By showing an association between MAPKAPK5 and 10-year change in CANTAB-PAL total errors in the MZ twin difference context, we have demonstrated that the association of MAPKAPK5 and change in cognitive ability in older adults is independent of genetic and twin-shared environmental factors. This is consistent with twin modelling, which suggests that plasma MAPKAPK5 levels are mostly affected by non-shared environmental factors. This has also been demonstrated for 10-year change in CANTAB-PAL total errors in a previous study.22 Genetic risk, and many aspects of twin-shared environment (such as maternal and family factors) have been implicated in cognitive ageing and dementia, but are currently not modifiable. Given our findings, we hypothesise that MAPKAPK5 may be a biomarker of modifiable cognitive ageing. Selection of individuals for intervention studies whose risk is modifiable may lead to improved outcomes.

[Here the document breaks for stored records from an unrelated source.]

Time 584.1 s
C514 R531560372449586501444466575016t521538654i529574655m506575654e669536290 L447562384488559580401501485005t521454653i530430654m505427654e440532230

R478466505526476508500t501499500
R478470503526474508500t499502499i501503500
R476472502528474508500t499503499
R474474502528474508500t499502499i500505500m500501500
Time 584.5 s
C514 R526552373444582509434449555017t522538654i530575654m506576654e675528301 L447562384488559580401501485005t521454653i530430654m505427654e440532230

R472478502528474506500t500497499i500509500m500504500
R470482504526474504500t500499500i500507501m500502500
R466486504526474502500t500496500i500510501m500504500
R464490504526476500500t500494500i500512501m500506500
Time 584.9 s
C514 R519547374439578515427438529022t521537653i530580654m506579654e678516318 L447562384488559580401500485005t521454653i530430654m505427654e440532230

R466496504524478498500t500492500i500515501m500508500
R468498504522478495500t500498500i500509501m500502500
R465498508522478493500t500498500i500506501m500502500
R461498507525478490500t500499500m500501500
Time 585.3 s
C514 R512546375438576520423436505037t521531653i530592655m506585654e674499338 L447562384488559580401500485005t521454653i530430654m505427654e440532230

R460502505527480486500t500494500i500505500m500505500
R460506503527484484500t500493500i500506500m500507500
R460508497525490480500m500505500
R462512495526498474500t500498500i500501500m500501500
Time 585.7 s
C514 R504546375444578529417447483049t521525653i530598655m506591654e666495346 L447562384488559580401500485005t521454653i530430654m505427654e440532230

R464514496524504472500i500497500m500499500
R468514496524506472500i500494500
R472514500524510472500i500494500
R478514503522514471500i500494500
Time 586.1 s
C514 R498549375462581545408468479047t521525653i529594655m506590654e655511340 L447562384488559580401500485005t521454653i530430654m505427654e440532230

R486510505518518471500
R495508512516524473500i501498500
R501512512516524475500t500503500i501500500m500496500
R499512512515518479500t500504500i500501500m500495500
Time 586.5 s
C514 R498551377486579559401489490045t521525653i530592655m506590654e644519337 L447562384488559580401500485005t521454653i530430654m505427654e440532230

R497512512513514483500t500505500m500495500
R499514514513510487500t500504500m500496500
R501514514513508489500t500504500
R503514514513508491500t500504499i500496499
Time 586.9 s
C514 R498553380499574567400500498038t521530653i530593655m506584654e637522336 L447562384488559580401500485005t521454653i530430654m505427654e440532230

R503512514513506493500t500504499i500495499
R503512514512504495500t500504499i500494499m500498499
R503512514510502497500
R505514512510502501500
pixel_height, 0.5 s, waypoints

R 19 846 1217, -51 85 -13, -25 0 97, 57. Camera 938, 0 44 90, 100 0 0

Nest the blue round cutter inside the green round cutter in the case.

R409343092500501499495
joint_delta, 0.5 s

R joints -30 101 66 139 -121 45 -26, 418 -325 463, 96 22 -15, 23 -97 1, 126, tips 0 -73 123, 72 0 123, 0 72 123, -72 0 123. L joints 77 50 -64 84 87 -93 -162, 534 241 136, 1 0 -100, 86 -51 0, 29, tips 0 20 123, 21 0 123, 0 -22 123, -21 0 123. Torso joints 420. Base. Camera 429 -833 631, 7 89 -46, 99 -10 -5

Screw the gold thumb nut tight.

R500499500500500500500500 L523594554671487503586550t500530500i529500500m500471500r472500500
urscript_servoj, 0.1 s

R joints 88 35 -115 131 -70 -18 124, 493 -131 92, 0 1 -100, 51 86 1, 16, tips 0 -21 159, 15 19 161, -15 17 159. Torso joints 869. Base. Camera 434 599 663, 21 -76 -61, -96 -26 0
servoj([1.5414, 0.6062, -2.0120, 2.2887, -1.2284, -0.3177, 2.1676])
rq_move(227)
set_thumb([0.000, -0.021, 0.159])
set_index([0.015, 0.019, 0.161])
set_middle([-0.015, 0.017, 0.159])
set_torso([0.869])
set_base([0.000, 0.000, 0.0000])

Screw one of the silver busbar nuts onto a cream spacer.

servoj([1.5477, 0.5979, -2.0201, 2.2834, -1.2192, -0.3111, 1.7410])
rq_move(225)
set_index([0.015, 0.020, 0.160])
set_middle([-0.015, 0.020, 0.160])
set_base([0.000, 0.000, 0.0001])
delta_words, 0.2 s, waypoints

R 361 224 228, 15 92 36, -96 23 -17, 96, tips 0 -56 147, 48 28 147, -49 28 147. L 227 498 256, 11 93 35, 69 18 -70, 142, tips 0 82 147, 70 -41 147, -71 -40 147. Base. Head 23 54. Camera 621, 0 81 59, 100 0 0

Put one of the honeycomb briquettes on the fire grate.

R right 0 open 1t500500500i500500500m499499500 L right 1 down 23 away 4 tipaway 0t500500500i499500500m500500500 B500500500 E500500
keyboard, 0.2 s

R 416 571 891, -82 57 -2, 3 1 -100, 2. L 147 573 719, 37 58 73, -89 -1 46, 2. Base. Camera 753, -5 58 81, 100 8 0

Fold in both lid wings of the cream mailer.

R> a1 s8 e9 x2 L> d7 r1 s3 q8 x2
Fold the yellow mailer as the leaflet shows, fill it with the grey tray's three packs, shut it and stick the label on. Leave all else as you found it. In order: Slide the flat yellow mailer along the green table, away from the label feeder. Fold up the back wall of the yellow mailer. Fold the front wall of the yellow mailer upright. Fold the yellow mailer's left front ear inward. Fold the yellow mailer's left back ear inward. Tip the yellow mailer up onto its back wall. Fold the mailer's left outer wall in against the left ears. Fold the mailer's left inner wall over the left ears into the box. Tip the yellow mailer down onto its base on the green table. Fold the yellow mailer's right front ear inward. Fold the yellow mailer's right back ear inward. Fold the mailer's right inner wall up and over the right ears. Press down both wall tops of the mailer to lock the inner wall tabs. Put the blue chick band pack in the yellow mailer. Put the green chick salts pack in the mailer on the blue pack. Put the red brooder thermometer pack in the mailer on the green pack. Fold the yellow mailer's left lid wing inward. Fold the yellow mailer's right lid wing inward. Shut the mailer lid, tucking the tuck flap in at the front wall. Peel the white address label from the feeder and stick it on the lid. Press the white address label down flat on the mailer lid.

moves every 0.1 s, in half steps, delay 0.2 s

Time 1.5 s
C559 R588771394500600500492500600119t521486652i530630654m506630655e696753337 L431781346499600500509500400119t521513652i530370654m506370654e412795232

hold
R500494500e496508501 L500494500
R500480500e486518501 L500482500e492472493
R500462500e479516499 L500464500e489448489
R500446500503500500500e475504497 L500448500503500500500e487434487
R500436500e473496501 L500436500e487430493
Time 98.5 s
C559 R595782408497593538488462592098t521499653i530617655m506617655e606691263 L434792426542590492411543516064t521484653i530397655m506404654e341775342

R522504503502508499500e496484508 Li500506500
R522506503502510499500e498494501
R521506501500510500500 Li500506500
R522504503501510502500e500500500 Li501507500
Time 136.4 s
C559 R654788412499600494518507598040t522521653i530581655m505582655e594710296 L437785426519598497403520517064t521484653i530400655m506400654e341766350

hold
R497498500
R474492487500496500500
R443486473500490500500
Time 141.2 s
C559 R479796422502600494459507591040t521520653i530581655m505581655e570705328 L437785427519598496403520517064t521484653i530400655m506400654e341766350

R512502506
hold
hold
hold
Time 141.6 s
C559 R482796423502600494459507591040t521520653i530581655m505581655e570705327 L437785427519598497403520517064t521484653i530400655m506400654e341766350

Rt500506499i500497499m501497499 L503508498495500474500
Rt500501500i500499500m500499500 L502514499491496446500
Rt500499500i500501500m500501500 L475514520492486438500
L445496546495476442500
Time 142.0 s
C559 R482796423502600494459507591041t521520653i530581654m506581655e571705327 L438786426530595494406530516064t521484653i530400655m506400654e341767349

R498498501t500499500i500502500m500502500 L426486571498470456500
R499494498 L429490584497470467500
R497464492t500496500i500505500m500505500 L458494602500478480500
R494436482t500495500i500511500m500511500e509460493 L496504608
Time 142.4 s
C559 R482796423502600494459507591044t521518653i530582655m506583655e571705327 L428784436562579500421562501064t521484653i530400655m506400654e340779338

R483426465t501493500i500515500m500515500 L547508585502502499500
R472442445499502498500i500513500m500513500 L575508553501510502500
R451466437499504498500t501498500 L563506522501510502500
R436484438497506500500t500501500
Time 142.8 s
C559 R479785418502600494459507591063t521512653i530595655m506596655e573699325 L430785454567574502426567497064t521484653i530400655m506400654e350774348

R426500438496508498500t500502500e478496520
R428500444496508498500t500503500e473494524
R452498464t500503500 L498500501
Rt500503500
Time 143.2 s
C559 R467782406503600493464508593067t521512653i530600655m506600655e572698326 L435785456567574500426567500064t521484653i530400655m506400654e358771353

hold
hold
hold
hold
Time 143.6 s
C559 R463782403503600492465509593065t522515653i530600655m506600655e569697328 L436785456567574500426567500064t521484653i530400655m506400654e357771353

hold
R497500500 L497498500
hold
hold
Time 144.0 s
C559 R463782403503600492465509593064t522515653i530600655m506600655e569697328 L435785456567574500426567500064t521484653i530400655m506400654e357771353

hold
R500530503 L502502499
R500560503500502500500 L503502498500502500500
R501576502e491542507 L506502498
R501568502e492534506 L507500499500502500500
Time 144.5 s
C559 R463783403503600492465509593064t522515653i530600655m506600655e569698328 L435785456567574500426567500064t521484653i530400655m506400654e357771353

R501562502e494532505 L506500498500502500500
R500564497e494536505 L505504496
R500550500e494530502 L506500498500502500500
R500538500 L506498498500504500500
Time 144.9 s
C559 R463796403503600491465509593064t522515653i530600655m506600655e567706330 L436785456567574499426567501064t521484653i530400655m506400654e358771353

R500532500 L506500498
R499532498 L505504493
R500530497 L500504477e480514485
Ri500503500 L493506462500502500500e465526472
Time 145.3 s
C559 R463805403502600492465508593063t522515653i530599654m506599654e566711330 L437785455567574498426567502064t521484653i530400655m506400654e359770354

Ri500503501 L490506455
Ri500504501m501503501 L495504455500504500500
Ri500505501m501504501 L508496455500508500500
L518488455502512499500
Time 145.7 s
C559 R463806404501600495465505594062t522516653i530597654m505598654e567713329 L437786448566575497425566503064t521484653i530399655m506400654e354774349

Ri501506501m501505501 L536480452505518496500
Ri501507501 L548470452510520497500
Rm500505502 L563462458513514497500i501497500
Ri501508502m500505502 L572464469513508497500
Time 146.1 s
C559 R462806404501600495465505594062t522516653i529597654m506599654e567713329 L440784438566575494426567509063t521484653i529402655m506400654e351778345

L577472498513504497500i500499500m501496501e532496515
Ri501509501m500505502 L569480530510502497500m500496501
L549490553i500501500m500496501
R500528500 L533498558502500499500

The failed replication of findings for proteins FAM107B and NSFL1C may indicate that the original findings are false positives, or they may indicate failed replication due to the technical differences or small sample sizes present in this study. However, in asymptomatic females of the replication cohort, the directions of association of all of the proteins were consistent with discovery findings. In addition, the proportion of variance explained by the models was largest in the asymptomatic females. This is consistent with a failure of replication due to small sample size and therefore insufficient statistical power. This suggests that the sample size of this replication cohort may have been a limitation.

There is great demand for inexpensive and relatively non-invasive markers that could be used to identify asymptomatic subjects at risk of AD to recruit into prevention trials. In this study, we started by demonstrating heritability of plasma protein levels, which raise the potential of genetic confounding of plasma protein biomarkers of disease. We then looked for plasma protein biomarkers of AD endophenotypes in asymptomatic twins. The plasma protein level of two MAPKs—MAP2K4 and MAPKAPK5—were identified as possible biomarkers of early AD. MAPKAPK5 was shown to be associated with decline in cognitive ability in the context of MZ twin differences. This suggests that it conveys information on cognitive ability that is complementary to genetic markers, and may be a biomarker of modifiable cognitive ageing. Future studies will need to assess the specificity of MAPKAPK5 and MAP2K4 to eventual AD, and their potential utility as enrichment biomarkers for clinical trials.